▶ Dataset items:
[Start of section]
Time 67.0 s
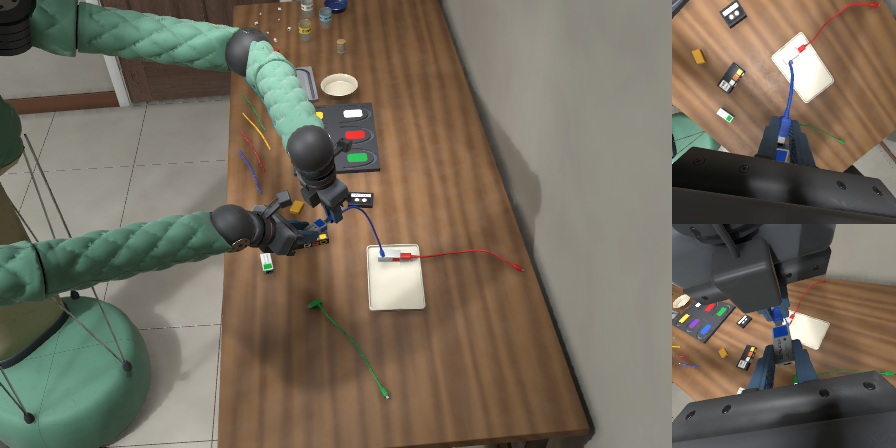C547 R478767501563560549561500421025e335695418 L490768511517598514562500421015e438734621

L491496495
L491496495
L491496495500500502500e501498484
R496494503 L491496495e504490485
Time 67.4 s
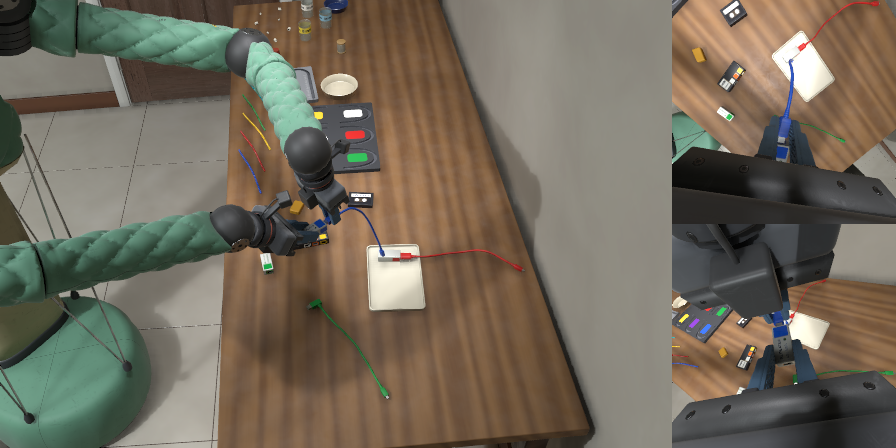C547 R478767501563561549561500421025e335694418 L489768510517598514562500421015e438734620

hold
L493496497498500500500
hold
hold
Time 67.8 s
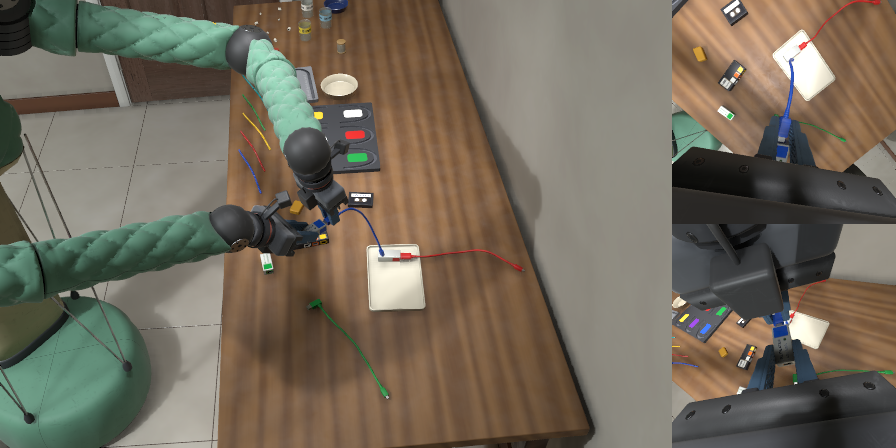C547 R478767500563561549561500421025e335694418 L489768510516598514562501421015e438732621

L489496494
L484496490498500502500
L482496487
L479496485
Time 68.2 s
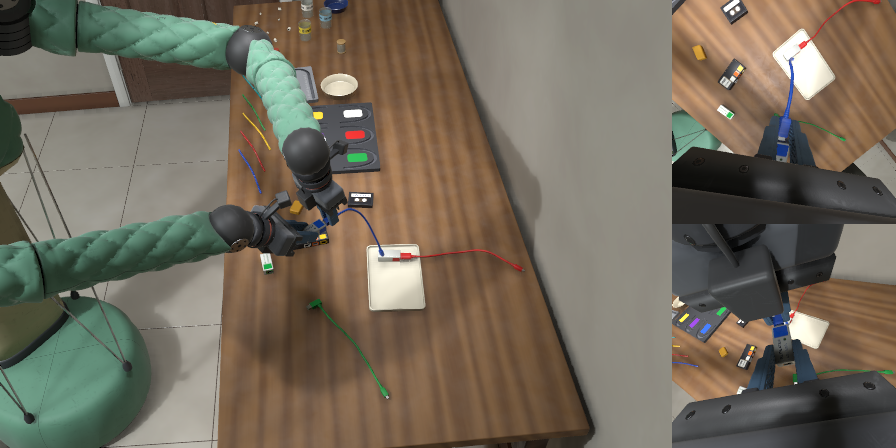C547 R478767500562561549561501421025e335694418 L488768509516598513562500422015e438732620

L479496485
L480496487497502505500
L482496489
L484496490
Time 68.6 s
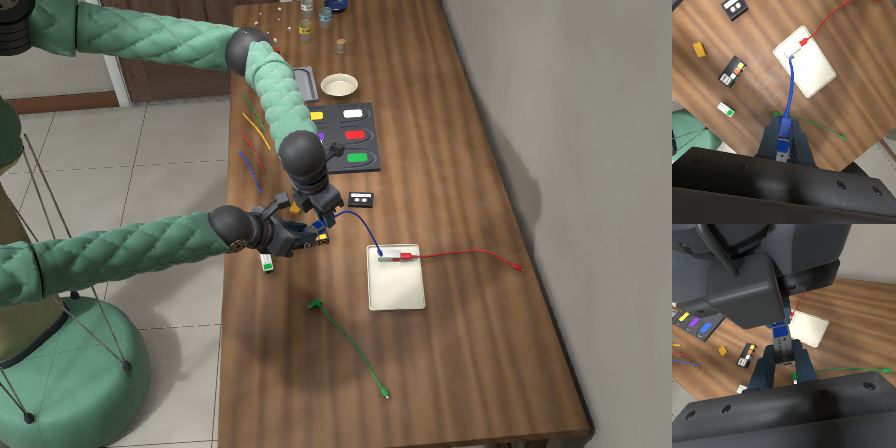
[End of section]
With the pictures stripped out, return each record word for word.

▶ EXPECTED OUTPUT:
Time 67.0 s
C547 R478767501563560549561500421025e335695418 L490768511517598514562500421015e438734621

L491496495
L491496495
L491496495500500502500e501498484
R496494503 L491496495e504490485
Time 67.4 s
C547 R478767501563561549561500421025e335694418 L489768510517598514562500421015e438734620

hold
L493496497498500500500
hold
hold
Time 67.8 s
C547 R478767500563561549561500421025e335694418 L489768510516598514562501421015e438732621

L489496494
L484496490498500502500
L482496487
L479496485
Time 68.2 s
C547 R478767500562561549561501421025e335694418 L488768509516598513562500422015e438732620

L479496485
L480496487497502505500
L482496489
L484496490
Time 68.6 s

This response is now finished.